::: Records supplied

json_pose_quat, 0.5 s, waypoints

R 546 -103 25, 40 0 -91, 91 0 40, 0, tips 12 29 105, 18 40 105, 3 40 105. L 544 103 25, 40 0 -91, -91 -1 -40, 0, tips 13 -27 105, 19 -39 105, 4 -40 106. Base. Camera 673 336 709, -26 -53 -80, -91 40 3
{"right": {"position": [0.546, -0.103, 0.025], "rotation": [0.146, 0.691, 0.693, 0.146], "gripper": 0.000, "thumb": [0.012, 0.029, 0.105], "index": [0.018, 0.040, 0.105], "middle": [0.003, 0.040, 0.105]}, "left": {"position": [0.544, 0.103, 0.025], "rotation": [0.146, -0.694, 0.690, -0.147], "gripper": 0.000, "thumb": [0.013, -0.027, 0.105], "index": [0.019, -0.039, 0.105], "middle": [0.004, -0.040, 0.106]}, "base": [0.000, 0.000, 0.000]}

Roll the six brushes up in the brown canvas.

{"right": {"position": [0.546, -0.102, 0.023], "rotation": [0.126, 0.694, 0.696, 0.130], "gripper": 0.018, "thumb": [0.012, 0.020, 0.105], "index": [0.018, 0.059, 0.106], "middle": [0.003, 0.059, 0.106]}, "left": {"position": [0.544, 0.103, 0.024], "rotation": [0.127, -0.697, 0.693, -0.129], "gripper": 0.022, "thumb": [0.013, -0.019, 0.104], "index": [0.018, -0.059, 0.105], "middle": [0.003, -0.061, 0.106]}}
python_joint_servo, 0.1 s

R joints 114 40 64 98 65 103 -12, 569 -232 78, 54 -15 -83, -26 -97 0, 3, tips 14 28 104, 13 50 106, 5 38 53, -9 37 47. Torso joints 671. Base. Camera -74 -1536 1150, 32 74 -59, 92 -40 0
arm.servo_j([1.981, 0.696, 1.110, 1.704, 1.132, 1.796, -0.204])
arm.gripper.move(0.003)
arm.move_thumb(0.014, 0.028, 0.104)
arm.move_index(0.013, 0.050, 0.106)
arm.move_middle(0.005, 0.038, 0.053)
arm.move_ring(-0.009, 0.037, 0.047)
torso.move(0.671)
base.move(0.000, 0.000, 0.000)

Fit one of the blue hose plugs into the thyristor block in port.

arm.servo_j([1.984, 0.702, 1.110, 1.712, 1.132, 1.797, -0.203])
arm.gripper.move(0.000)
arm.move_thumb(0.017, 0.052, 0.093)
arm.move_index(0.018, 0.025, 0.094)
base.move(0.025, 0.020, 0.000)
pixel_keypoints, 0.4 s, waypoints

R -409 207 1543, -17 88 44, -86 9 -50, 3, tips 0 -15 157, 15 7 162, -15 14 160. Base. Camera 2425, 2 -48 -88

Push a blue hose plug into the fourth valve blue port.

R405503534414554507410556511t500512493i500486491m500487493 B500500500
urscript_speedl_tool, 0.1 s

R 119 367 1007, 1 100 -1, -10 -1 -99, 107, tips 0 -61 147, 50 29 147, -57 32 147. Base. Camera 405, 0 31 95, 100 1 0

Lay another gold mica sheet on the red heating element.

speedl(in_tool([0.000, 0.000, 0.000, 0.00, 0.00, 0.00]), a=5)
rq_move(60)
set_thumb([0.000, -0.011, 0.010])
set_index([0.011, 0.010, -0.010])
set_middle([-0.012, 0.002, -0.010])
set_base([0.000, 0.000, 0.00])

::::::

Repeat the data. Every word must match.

json_pose_quat, 0.5 s, waypoints

R 546 -103 25, 40 0 -91, 91 0 40, 0, tips 12 29 105, 18 40 105, 3 40 105. L 544 103 25, 40 0 -91, -91 -1 -40, 0, tips 13 -27 105, 19 -39 105, 4 -40 106. Base. Camera 673 336 709, -26 -53 -80, -91 40 3
{"right": {"position": [0.546, -0.103, 0.025], "rotation": [0.146, 0.691, 0.693, 0.146], "gripper": 0.000, "thumb": [0.012, 0.029, 0.105], "index": [0.018, 0.040, 0.105], "middle": [0.003, 0.040, 0.105]}, "left": {"position": [0.544, 0.103, 0.025], "rotation": [0.146, -0.694, 0.690, -0.147], "gripper": 0.000, "thumb": [0.013, -0.027, 0.105], "index": [0.019, -0.039, 0.105], "middle": [0.004, -0.040, 0.106]}, "base": [0.000, 0.000, 0.000]}

Roll the six brushes up in the brown canvas.

{"right": {"position": [0.546, -0.102, 0.023], "rotation": [0.126, 0.694, 0.696, 0.130], "gripper": 0.018, "thumb": [0.012, 0.020, 0.105], "index": [0.018, 0.059, 0.106], "middle": [0.003, 0.059, 0.106]}, "left": {"position": [0.544, 0.103, 0.024], "rotation": [0.127, -0.697, 0.693, -0.129], "gripper": 0.022, "thumb": [0.013, -0.019, 0.104], "index": [0.018, -0.059, 0.105], "middle": [0.003, -0.061, 0.106]}}
python_joint_servo, 0.1 s

R joints 114 40 64 98 65 103 -12, 569 -232 78, 54 -15 -83, -26 -97 0, 3, tips 14 28 104, 13 50 106, 5 38 53, -9 37 47. Torso joints 671. Base. Camera -74 -1536 1150, 32 74 -59, 92 -40 0
arm.servo_j([1.981, 0.696, 1.110, 1.704, 1.132, 1.796, -0.204])
arm.gripper.move(0.003)
arm.move_thumb(0.014, 0.028, 0.104)
arm.move_index(0.013, 0.050, 0.106)
arm.move_middle(0.005, 0.038, 0.053)
arm.move_ring(-0.009, 0.037, 0.047)
torso.move(0.671)
base.move(0.000, 0.000, 0.000)

Fit one of the blue hose plugs into the thyristor block in port.

arm.servo_j([1.984, 0.702, 1.110, 1.712, 1.132, 1.797, -0.203])
arm.gripper.move(0.000)
arm.move_thumb(0.017, 0.052, 0.093)
arm.move_index(0.018, 0.025, 0.094)
base.move(0.025, 0.020, 0.000)
pixel_keypoints, 0.4 s, waypoints

R -409 207 1543, -17 88 44, -86 9 -50, 3, tips 0 -15 157, 15 7 162, -15 14 160. Base. Camera 2425, 2 -48 -88

Push a blue hose plug into the fourth valve blue port.

R405503534414554507410556511t500512493i500486491m500487493 B500500500
urscript_speedl_tool, 0.1 s

R 119 367 1007, 1 100 -1, -10 -1 -99, 107, tips 0 -61 147, 50 29 147, -57 32 147. Base. Camera 405, 0 31 95, 100 1 0

Lay another gold mica sheet on the red heating element.

speedl(in_tool([0.000, 0.000, 0.000, 0.00, 0.00, 0.00]), a=5)
rq_move(60)
set_thumb([0.000, -0.011, 0.010])
set_index([0.011, 0.010, -0.010])
set_middle([-0.012, 0.002, -0.010])
set_base([0.000, 0.000, 0.00])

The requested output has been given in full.